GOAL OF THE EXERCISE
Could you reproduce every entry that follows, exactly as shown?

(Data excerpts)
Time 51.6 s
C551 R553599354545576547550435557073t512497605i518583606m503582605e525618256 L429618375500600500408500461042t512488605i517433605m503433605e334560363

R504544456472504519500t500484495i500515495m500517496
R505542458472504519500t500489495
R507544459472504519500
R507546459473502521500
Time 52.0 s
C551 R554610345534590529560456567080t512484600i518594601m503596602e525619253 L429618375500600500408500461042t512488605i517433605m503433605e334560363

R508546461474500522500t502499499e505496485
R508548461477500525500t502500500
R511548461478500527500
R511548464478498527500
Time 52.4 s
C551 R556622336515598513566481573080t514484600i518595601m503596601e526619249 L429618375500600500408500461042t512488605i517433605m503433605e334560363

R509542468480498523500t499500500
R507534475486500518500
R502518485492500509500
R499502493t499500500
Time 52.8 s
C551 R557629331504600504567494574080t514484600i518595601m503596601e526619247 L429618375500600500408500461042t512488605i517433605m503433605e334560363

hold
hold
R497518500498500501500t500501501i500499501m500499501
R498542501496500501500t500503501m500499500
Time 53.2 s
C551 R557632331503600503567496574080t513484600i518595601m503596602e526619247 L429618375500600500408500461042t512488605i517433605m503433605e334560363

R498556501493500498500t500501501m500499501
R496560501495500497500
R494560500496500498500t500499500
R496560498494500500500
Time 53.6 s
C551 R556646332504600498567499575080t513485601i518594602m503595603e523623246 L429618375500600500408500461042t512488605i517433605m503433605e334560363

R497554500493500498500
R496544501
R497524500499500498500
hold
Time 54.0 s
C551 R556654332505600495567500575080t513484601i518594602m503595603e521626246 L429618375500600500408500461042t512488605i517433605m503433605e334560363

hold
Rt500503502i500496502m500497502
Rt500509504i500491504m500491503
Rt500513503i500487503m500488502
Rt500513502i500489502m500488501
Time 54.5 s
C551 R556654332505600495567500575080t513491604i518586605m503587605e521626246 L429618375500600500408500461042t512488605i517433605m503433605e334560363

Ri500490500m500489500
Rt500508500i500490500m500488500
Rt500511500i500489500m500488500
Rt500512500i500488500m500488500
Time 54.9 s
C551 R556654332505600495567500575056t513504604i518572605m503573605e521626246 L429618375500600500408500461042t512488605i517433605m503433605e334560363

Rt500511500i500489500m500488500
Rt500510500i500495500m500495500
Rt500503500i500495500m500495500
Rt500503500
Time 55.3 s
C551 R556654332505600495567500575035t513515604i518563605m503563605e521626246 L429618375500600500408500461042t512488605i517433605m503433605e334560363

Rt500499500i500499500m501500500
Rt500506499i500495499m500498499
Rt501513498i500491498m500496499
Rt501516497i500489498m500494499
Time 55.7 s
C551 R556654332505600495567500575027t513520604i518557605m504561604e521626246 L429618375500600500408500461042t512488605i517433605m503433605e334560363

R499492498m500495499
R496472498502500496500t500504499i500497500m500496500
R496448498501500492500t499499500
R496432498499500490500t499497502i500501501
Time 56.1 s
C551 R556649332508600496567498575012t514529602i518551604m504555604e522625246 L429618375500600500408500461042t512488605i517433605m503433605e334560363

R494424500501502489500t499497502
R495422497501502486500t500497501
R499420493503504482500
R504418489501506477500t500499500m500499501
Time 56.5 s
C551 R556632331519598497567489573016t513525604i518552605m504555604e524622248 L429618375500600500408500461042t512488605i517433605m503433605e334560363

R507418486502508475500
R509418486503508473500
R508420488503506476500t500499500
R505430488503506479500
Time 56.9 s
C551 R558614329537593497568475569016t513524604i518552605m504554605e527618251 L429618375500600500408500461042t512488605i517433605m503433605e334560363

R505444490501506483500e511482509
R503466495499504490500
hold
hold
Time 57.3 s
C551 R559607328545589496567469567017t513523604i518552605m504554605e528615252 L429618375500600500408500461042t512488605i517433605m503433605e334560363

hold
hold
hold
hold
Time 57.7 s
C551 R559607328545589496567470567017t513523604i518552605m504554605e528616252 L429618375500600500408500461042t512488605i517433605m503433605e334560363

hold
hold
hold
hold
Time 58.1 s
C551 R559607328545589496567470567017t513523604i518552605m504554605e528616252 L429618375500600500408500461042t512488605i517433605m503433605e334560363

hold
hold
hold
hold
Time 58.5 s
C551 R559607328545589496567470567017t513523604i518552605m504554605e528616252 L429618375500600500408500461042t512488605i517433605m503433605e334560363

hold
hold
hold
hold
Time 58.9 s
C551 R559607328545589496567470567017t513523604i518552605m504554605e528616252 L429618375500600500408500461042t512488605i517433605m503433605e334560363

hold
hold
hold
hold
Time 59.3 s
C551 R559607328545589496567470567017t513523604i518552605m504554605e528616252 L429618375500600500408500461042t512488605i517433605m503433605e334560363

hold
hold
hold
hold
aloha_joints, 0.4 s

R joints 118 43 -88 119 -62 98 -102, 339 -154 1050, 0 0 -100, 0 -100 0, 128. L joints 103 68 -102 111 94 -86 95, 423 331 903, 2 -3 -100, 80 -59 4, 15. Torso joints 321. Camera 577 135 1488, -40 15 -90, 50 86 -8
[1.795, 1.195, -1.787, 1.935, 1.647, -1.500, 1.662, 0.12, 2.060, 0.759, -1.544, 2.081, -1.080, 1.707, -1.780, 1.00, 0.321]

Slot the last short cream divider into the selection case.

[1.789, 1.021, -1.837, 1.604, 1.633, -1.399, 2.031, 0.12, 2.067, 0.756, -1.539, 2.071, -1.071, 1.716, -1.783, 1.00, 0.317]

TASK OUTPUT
Time 51.6 s
C551 R553599354545576547550435557073t512497605i518583606m503582605e525618256 L429618375500600500408500461042t512488605i517433605m503433605e334560363

R504544456472504519500t500484495i500515495m500517496
R505542458472504519500t500489495
R507544459472504519500
R507546459473502521500
Time 52.0 s
C551 R554610345534590529560456567080t512484600i518594601m503596602e525619253 L429618375500600500408500461042t512488605i517433605m503433605e334560363

R508546461474500522500t502499499e505496485
R508548461477500525500t502500500
R511548461478500527500
R511548464478498527500
Time 52.4 s
C551 R556622336515598513566481573080t514484600i518595601m503596601e526619249 L429618375500600500408500461042t512488605i517433605m503433605e334560363

R509542468480498523500t499500500
R507534475486500518500
R502518485492500509500
R499502493t499500500
Time 52.8 s
C551 R557629331504600504567494574080t514484600i518595601m503596601e526619247 L429618375500600500408500461042t512488605i517433605m503433605e334560363

hold
hold
R497518500498500501500t500501501i500499501m500499501
R498542501496500501500t500503501m500499500
Time 53.2 s
C551 R557632331503600503567496574080t513484600i518595601m503596602e526619247 L429618375500600500408500461042t512488605i517433605m503433605e334560363

R498556501493500498500t500501501m500499501
R496560501495500497500
R494560500496500498500t500499500
R496560498494500500500
Time 53.6 s
C551 R556646332504600498567499575080t513485601i518594602m503595603e523623246 L429618375500600500408500461042t512488605i517433605m503433605e334560363

R497554500493500498500
R496544501
R497524500499500498500
hold
Time 54.0 s
C551 R556654332505600495567500575080t513484601i518594602m503595603e521626246 L429618375500600500408500461042t512488605i517433605m503433605e334560363

hold
Rt500503502i500496502m500497502
Rt500509504i500491504m500491503
Rt500513503i500487503m500488502
Rt500513502i500489502m500488501
Time 54.5 s
C551 R556654332505600495567500575080t513491604i518586605m503587605e521626246 L429618375500600500408500461042t512488605i517433605m503433605e334560363

Ri500490500m500489500
Rt500508500i500490500m500488500
Rt500511500i500489500m500488500
Rt500512500i500488500m500488500
Time 54.9 s
C551 R556654332505600495567500575056t513504604i518572605m503573605e521626246 L429618375500600500408500461042t512488605i517433605m503433605e334560363

Rt500511500i500489500m500488500
Rt500510500i500495500m500495500
Rt500503500i500495500m500495500
Rt500503500
Time 55.3 s
C551 R556654332505600495567500575035t513515604i518563605m503563605e521626246 L429618375500600500408500461042t512488605i517433605m503433605e334560363

Rt500499500i500499500m501500500
Rt500506499i500495499m500498499
Rt501513498i500491498m500496499
Rt501516497i500489498m500494499
Time 55.7 s
C551 R556654332505600495567500575027t513520604i518557605m504561604e521626246 L429618375500600500408500461042t512488605i517433605m503433605e334560363

R499492498m500495499
R496472498502500496500t500504499i500497500m500496500
R496448498501500492500t499499500
R496432498499500490500t499497502i500501501
Time 56.1 s
C551 R556649332508600496567498575012t514529602i518551604m504555604e522625246 L429618375500600500408500461042t512488605i517433605m503433605e334560363

R494424500501502489500t499497502
R495422497501502486500t500497501
R499420493503504482500
R504418489501506477500t500499500m500499501
Time 56.5 s
C551 R556632331519598497567489573016t513525604i518552605m504555604e524622248 L429618375500600500408500461042t512488605i517433605m503433605e334560363

R507418486502508475500
R509418486503508473500
R508420488503506476500t500499500
R505430488503506479500
Time 56.9 s
C551 R558614329537593497568475569016t513524604i518552605m504554605e527618251 L429618375500600500408500461042t512488605i517433605m503433605e334560363

R505444490501506483500e511482509
R503466495499504490500
hold
hold
Time 57.3 s
C551 R559607328545589496567469567017t513523604i518552605m504554605e528615252 L429618375500600500408500461042t512488605i517433605m503433605e334560363

hold
hold
hold
hold
Time 57.7 s
C551 R559607328545589496567470567017t513523604i518552605m504554605e528616252 L429618375500600500408500461042t512488605i517433605m503433605e334560363

hold
hold
hold
hold
Time 58.1 s
C551 R559607328545589496567470567017t513523604i518552605m504554605e528616252 L429618375500600500408500461042t512488605i517433605m503433605e334560363

hold
hold
hold
hold
Time 58.5 s
C551 R559607328545589496567470567017t513523604i518552605m504554605e528616252 L429618375500600500408500461042t512488605i517433605m503433605e334560363

hold
hold
hold
hold
Time 58.9 s
C551 R559607328545589496567470567017t513523604i518552605m504554605e528616252 L429618375500600500408500461042t512488605i517433605m503433605e334560363

hold
hold
hold
hold
Time 59.3 s
C551 R559607328545589496567470567017t513523604i518552605m504554605e528616252 L429618375500600500408500461042t512488605i517433605m503433605e334560363

hold
hold
hold
hold
aloha_joints, 0.4 s

R joints 118 43 -88 119 -62 98 -102, 339 -154 1050, 0 0 -100, 0 -100 0, 128. L joints 103 68 -102 111 94 -86 95, 423 331 903, 2 -3 -100, 80 -59 4, 15. Torso joints 321. Camera 577 135 1488, -40 15 -90, 50 86 -8
[1.795, 1.195, -1.787, 1.935, 1.647, -1.500, 1.662, 0.12, 2.060, 0.759, -1.544, 2.081, -1.080, 1.707, -1.780, 1.00, 0.321]

Slot the last short cream divider into the selection case.

[1.789, 1.021, -1.837, 1.604, 1.633, -1.399, 2.031, 0.12, 2.067, 0.756, -1.539, 2.071, -1.071, 1.716, -1.783, 1.00, 0.317]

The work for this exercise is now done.